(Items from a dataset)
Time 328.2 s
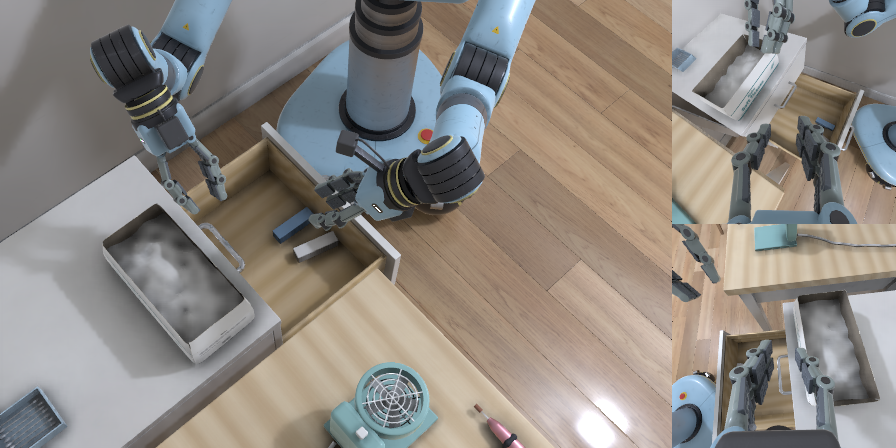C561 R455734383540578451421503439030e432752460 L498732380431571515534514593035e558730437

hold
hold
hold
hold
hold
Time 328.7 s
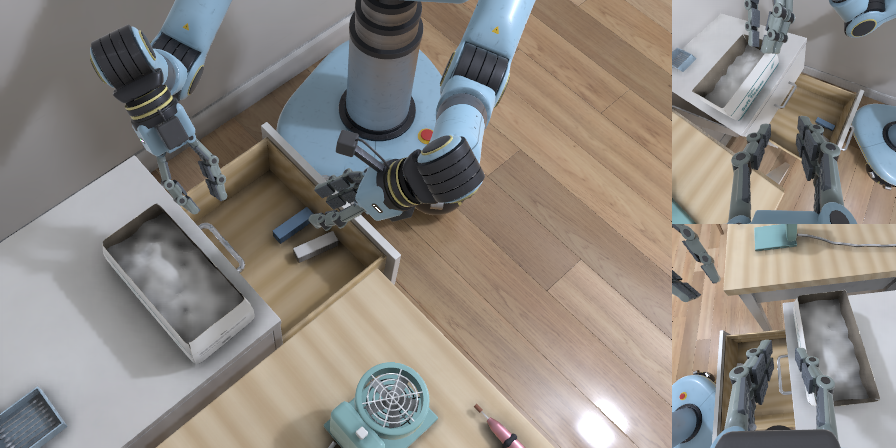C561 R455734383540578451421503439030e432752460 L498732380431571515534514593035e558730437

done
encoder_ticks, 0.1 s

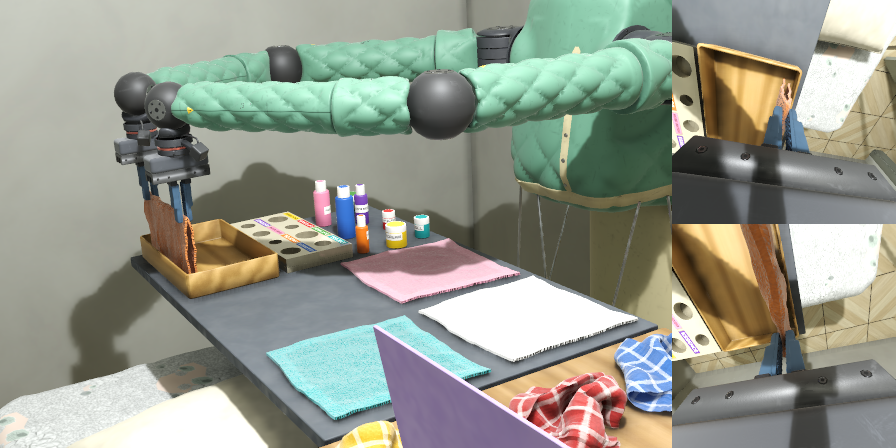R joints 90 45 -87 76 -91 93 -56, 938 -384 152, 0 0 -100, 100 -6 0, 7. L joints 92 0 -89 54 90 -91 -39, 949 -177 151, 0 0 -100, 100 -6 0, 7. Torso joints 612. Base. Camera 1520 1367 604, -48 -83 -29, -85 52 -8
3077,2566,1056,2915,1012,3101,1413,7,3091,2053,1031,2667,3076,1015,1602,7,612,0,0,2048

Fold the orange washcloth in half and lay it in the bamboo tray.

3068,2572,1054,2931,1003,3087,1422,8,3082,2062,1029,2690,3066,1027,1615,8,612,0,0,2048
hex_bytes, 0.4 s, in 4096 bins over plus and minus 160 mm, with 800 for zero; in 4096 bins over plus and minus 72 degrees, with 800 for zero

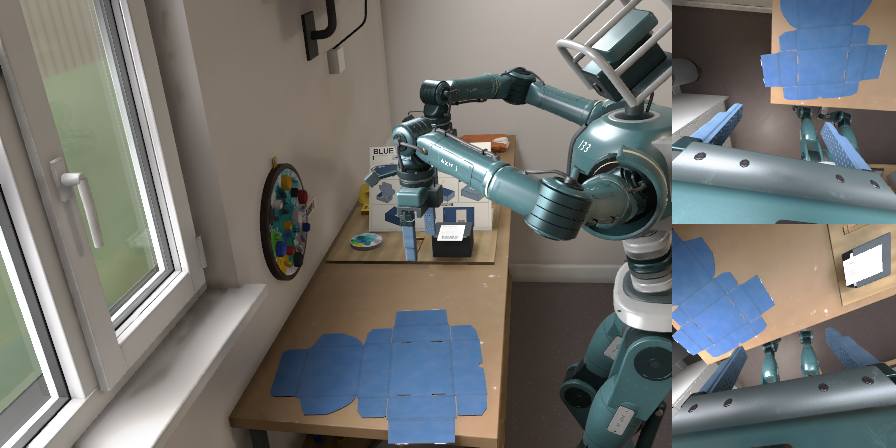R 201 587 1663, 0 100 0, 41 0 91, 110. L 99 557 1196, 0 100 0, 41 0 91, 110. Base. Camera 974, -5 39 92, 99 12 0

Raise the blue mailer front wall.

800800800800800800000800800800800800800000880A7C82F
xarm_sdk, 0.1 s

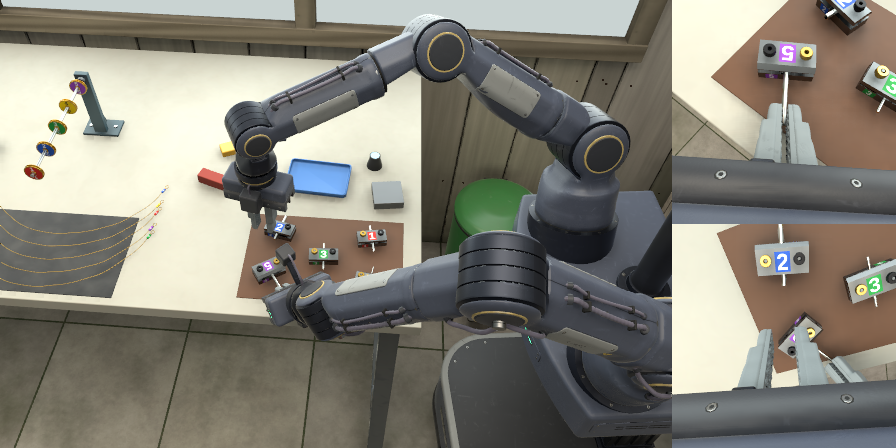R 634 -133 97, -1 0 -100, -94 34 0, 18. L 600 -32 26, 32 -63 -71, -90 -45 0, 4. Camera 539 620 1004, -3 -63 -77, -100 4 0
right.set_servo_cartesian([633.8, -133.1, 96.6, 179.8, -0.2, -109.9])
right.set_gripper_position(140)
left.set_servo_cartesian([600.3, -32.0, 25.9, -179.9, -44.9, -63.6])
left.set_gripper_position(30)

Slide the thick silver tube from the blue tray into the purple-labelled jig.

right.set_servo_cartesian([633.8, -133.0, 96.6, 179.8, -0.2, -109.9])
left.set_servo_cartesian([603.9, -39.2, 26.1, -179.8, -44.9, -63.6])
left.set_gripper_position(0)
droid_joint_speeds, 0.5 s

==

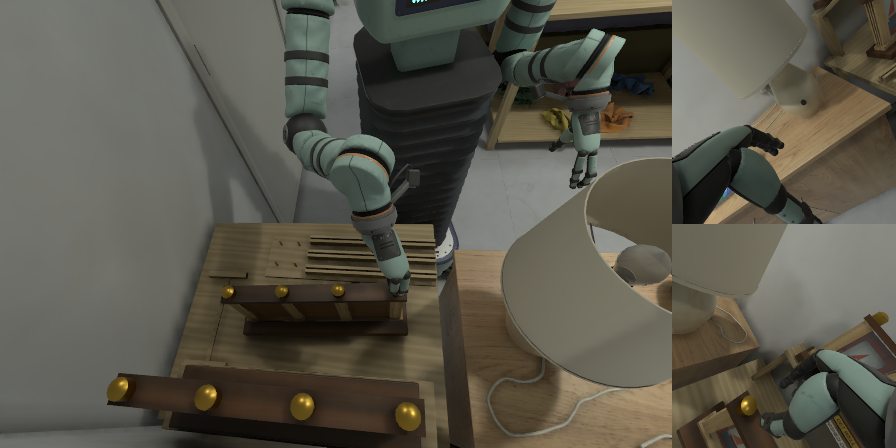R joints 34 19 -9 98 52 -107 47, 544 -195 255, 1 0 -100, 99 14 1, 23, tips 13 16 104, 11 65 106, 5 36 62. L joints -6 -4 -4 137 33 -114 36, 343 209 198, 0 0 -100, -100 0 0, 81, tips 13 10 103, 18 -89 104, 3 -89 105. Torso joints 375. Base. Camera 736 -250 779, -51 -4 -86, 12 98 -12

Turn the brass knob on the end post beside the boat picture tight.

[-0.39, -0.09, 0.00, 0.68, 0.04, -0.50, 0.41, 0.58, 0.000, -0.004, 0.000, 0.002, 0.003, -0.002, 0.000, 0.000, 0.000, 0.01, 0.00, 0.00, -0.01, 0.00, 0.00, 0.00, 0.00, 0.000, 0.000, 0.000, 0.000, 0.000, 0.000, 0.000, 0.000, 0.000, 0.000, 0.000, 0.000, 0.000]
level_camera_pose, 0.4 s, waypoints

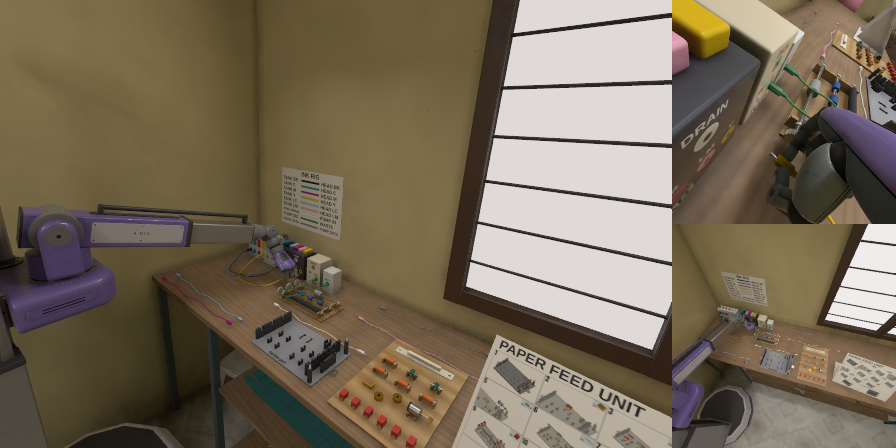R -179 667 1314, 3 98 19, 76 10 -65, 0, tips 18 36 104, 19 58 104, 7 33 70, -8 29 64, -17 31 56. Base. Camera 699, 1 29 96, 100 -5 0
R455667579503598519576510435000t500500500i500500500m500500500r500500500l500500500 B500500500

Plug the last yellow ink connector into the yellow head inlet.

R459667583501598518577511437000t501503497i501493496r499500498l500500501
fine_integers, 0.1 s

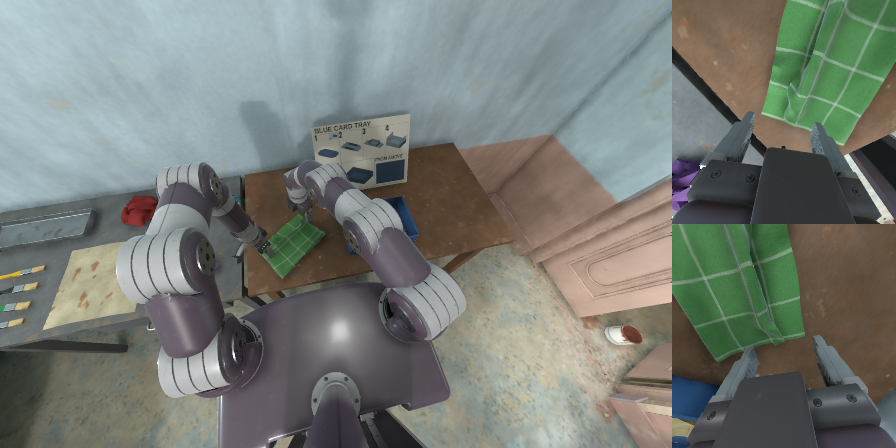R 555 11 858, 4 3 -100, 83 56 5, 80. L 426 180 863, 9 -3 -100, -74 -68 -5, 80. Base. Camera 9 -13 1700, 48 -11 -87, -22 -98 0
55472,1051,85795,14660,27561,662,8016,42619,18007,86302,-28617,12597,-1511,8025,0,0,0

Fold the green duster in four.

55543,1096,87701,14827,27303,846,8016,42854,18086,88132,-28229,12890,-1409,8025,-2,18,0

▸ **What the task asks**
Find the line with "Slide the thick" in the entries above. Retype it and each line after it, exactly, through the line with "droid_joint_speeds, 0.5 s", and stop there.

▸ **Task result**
Slide the thick silver tube from the blue tray into the purple-labelled jig.

right.set_servo_cartesian([633.8, -133.0, 96.6, 179.8, -0.2, -109.9])
left.set_servo_cartesian([603.9, -39.2, 26.1, -179.8, -44.9, -63.6])
left.set_gripper_position(0)
droid_joint_speeds, 0.5 s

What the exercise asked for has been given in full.